A Solvable Model of Neural Scaling Laws
Authors
Alexander Maloney, Daniel A. Roberts, James Sully
Abstract
Large language models with a huge number of parameters, when trained on near internet-sized number of tokens, have been empirically shown to obey neural scaling laws: specifically, their performance behaves predictably as a power law in either parameters or dataset size until bottlenecked by the other resource. To understand this better, we first identify the necessary properties allowing such scaling laws to arise and then propose a statistical model -- a joint generative data model and random feature model -- that captures this neural scaling phenomenology. By solving this model in the dual limit of large training set size and large number of parameters, we gain insight into (i) the statistical structure of datasets and tasks that lead to scaling laws, (ii) the way nonlinear feature maps, such as those provided by neural networks, enable scaling laws when trained on these datasets, (iii) the optimality of the equiparameterization scaling of training sets and parameters, and (iv) whether such scaling laws can break down and how they behave when they do. Key findings are the manner in which the power laws that occur in the statistics of natural datasets are extended by nonlinear random feature maps and then translated into power-law scalings of the test loss and how the finite extent of the data's spectral power law causes the model's performance to plateau.
Concepts
The Big Picture
Imagine you’re baking bread and notice something strange: every time you double the flour, the loaf gets exactly 30% better.
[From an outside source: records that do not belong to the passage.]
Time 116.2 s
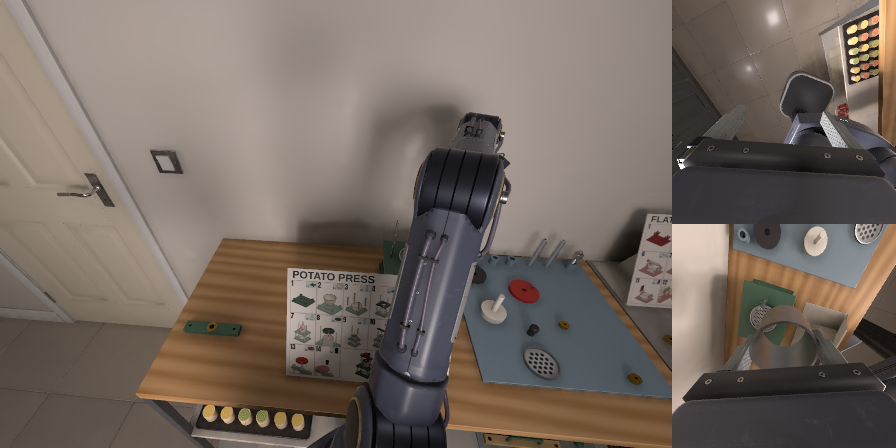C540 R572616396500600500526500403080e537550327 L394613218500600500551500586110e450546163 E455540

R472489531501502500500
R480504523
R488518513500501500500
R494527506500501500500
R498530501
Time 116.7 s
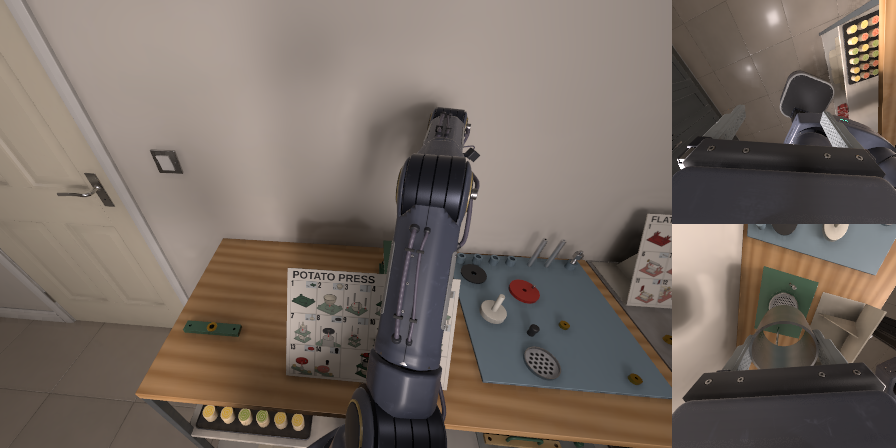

Every time. Double again, another 30%.
This clockwork predictability is exactly what AI researchers discovered about large language models. Whether you scale up the number of learned, adjustable settings inside a model (called parameters), the amount of training data, or the computing power used to train it, performance improves in a precise mathematical rhythm called a power law. These are neural scaling laws, and they’ve reshaped how the entire AI industry plans its future.
But nobody could explain why. Why should a language model trained on internet text follow the same mathematical pattern as earthquake intensities or city size distributions? It felt almost too tidy, a suspicious regularity without a theoretical explanation.
A team of physicists and AI researchers has now built that explanation. In a paper from MIT and McGill, Alexander Maloney, Daniel Roberts, and James Sully construct a solvable theoretical model that reproduces neural scaling laws from first principles. Think of it as the physics of learning: the same way physicists derived the gas laws from microscopic atomic collisions, this team derives scaling laws from the statistical structure of data and models.
Key Insight: Neural scaling laws aren’t magic. They emerge from a specific mathematical structure in natural datasets (power-law spectral statistics) that gets amplified and preserved by nonlinear neural networks. When that structure runs out, the scaling stops.
How It Works
The framework has two interlocking pieces: a generative data model describing the statistical patterns baked into training data, and a random feature model standing in for how a neural network layer transforms raw inputs into useful internal representations.
The first piece is about data. Real-world datasets, whether text, images, or physical measurements, aren’t random noise. Their statistical structure, decomposed into its most important underlying patterns (think of sorting music by frequency, from bass to treble), follows a power law. The most important patterns are far more common than the second-most-important, which are more common than the third, in a precise mathematical ratio. This is the hidden skeleton of natural data.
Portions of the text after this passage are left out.